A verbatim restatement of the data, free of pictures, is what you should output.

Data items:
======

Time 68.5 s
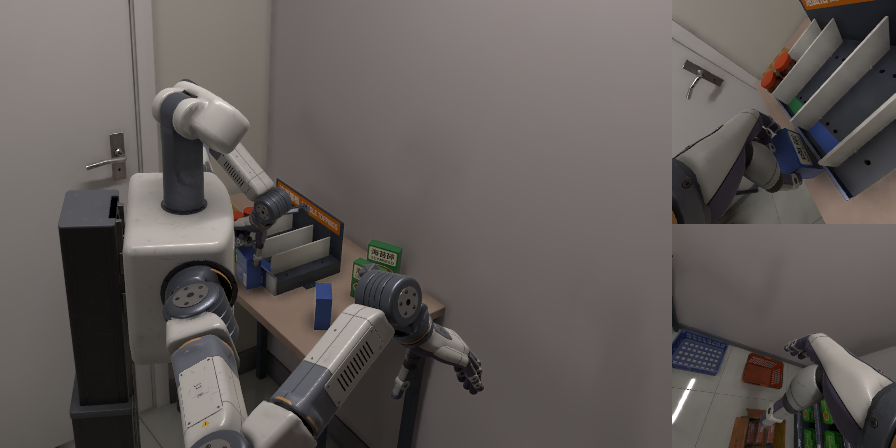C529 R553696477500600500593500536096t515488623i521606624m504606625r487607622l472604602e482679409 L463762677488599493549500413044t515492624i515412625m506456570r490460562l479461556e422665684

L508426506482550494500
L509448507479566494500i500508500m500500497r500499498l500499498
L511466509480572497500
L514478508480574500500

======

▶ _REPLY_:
Time 68.5 s
C529 R553696477500600500593500536096t515488623i521606624m504606625r487607622l472604602e482679409 L463762677488599493549500413044t515492624i515412625m506456570r490460562l479461556e422665684

L508426506482550494500
L509448507479566494500i500508500m500500497r500499498l500499498
L511466509480572497500
L514478508480574500500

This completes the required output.